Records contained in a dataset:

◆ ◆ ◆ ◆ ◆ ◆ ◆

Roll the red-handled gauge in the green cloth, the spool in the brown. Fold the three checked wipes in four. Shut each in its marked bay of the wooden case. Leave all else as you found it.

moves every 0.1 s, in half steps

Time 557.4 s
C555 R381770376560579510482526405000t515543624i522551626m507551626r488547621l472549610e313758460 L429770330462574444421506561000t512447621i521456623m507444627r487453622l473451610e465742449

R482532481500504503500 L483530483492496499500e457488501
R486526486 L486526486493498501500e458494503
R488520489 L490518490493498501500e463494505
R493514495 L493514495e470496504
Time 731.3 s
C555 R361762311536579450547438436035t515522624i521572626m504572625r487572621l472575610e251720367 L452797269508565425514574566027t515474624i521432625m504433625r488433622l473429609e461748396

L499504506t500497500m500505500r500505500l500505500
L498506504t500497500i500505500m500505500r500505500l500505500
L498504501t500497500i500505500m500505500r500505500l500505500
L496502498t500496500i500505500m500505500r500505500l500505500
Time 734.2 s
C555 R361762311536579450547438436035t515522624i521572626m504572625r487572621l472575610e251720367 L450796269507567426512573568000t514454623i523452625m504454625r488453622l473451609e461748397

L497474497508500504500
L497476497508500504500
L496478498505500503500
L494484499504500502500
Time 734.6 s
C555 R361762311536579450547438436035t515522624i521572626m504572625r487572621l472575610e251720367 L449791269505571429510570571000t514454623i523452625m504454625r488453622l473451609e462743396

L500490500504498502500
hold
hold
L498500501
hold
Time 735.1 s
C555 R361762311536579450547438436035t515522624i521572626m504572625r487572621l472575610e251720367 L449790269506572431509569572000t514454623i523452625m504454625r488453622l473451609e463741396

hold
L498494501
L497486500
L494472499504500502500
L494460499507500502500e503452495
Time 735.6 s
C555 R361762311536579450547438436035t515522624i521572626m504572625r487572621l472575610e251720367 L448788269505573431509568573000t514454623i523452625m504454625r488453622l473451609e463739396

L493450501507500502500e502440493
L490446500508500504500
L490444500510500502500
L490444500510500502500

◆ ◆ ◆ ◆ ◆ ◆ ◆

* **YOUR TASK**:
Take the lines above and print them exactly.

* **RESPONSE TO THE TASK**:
Roll the red-handled gauge in the green cloth, the spool in the brown. Fold the three checked wipes in four. Shut each in its marked bay of the wooden case. Leave all else as you found it.

moves every 0.1 s, in half steps

Time 557.4 s
C555 R381770376560579510482526405000t515543624i522551626m507551626r488547621l472549610e313758460 L429770330462574444421506561000t512447621i521456623m507444627r487453622l473451610e465742449

R482532481500504503500 L483530483492496499500e457488501
R486526486 L486526486493498501500e458494503
R488520489 L490518490493498501500e463494505
R493514495 L493514495e470496504
Time 731.3 s
C555 R361762311536579450547438436035t515522624i521572626m504572625r487572621l472575610e251720367 L452797269508565425514574566027t515474624i521432625m504433625r488433622l473429609e461748396

L499504506t500497500m500505500r500505500l500505500
L498506504t500497500i500505500m500505500r500505500l500505500
L498504501t500497500i500505500m500505500r500505500l500505500
L496502498t500496500i500505500m500505500r500505500l500505500
Time 734.2 s
C555 R361762311536579450547438436035t515522624i521572626m504572625r487572621l472575610e251720367 L450796269507567426512573568000t514454623i523452625m504454625r488453622l473451609e461748397

L497474497508500504500
L497476497508500504500
L496478498505500503500
L494484499504500502500
Time 734.6 s
C555 R361762311536579450547438436035t515522624i521572626m504572625r487572621l472575610e251720367 L449791269505571429510570571000t514454623i523452625m504454625r488453622l473451609e462743396

L500490500504498502500
hold
hold
L498500501
hold
Time 735.1 s
C555 R361762311536579450547438436035t515522624i521572626m504572625r487572621l472575610e251720367 L449790269506572431509569572000t514454623i523452625m504454625r488453622l473451609e463741396

hold
L498494501
L497486500
L494472499504500502500
L494460499507500502500e503452495
Time 735.6 s
C555 R361762311536579450547438436035t515522624i521572626m504572625r487572621l472575610e251720367 L448788269505573431509568573000t514454623i523452625m504454625r488453622l473451609e463739396

L493450501507500502500e502440493
L490446500508500504500
L490444500510500502500
L490444500510500502500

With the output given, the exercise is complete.